To quote extensively from a very pertinent piece by a man with a rare combination of combat experience in South East Asia, a novelists' psychological acuity and an experienced practitioner of the inner workings of the US legislative process:
(Brownie points for reading the author's full piece, pondering, then correcting me as I pontificate freely and otherwise unchecked in past, future (and present. can't resist.) posts.)
"But there is room for engagement. Many Asian countries — China among them — do not even allow opposition parties. The National League for Democracy might consider the advantages of participation as part of a longer-term political strategy. And the United States could invigorate the debate with an offer to help assist the electoral process. The Myanmar government’s answer to such an offer would be revealing.
"[T]he United States needs to develop clearly articulated standards for its relations with the nondemocratic world. Our distinct policies toward different countries amount to a form of situational ethics that does not translate well into clear-headed diplomacy. We must talk to Myanmar’s leaders. This does not mean that we should abandon our aspirations for a free and open Burmese society, but that our goal will be achieved only through a different course of action.
...Finally, with respect to reducing sanctions, we should proceed carefully but immediately. If there is reciprocation from the government of Myanmar in terms of removing the obstacles that now confront us, there would be several ways for our two governments to move forward. We could begin with humanitarian projects. We might also seek cooperation on our long-held desire to recover the remains of World War II airmen at crash sites in the country’s north."
It seems tautologous to credit a fait accompli with kicking US foreign policy from inertial stagnancy to movement. But action breeds action and Webb's visit to Burma seems to have cracked open an opportunity for the West and the rest. His was no pony show insofar as it doubled as a chance for a US politician to hear, on Burmese soil, from major players whose relative ratio of heroism to villainy would plot nicely along an exponential growth curve. In other words, no exiles whispering into a Westerner's ear with ideas poisoned by long absence from -and scerlotic visions of - life inside. Webb's audience offered him a fresh, insider vision on a regime otherwise frozen into oblivion, at an obvious loss to US intelligence.
US intelligence on Burma? Who cares? By way of answer -- International Relations, 101, the Billiard Ball theory (skewed): One presumes it would be outside the interests of a vast Western power to wake up near the black hole in corner-left of the Asian billiard table, knocked out of place by a strategically positioned resource rich country that offers a vital political, economic and military outhouse for the Middle Kingdom and a nuclear tech. trading partner for out-of-work Muscovites nostalgic for a bit of Sputnik-era scientific bravado.
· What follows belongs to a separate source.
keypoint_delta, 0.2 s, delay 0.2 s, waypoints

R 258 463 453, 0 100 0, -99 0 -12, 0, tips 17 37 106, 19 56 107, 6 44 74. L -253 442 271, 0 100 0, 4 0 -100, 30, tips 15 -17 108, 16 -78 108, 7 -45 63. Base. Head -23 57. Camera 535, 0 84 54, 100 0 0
Cast your mind back to the fine-tuned pre-diplomacy required to open relations between the US and China in 1973. It took a mightily creative exchange of Ping Pong players, alongside a careful intervention of Pakistani emissaries (and we know not what expense in snail mail postage). Given the ritual subtletly of Beijing political messaging, and the signal lack thereof from big, brash, earnest America, it doubtless also took a Zhang and a Kissinger to gently discover the right dance steps to start the much celebrated Sino-US thaw. Naturally that historical analogy falls flat on at least ten"p" counts (power, population, political indeterminacy, party count, proximity to major US nemesis, potential to counterbalance proximal nemisis -- well okay that's six) . But the lesson endures: transnational communication shutdowns make starting points for negotiation a mite difficult.
The current against which Webb swims accepts with little question the conventional wisdom that dialogue with the junta would offer it symbolic legitimization, and thereby vindicate its annullment of the election results of 1990 in which Suu Kyi's party, the NLD, surged to victory. In Webb's defence, I would respectfully submit that we rest an ear on Burmese rice paddy and listen hard for the quiet seismic trembles of the opposition and everyone between. Accept that it is possible that in the intervening years (ie. nearly 20 years), they might have changed their thinking. Accept that they recognize the impossibility of watching their country slide ever deeper into poverty and pain. The most hardline of the junta's in-country critics, Aung San Suu Kyi's National League for Democracy, are clamoring for dialogue. A dialogue long forbidden to them, until an opening appeared like a wormhole in the form of next year's elections. A dialogue that begins admittedly with the unlikely premise of releasing the 2100 poltical prisoners and Aung San Suu Kyi. But there is a starting point, and we leave it to the mysterious alchemy of diplomat-negotiators to find the particular formula for turning cold-faced silence into a process. For transforming stangant internia into kinetic interia.